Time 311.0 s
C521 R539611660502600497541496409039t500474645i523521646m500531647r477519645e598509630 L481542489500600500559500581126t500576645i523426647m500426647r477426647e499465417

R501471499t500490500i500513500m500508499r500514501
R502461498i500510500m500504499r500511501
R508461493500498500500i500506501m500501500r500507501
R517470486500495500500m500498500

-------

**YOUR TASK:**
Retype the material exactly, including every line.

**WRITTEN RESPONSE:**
Time 311.0 s
C521 R539611660502600497541496409039t500474645i523521646m500531647r477519645e598509630 L481542489500600500559500581126t500576645i523426647m500426647r477426647e499465417

R501471499t500490500i500513500m500508499r500514501
R502461498i500510500m500504499r500511501
R508461493500498500500i500506501m500501500r500507501
R517470486500495500500m500498500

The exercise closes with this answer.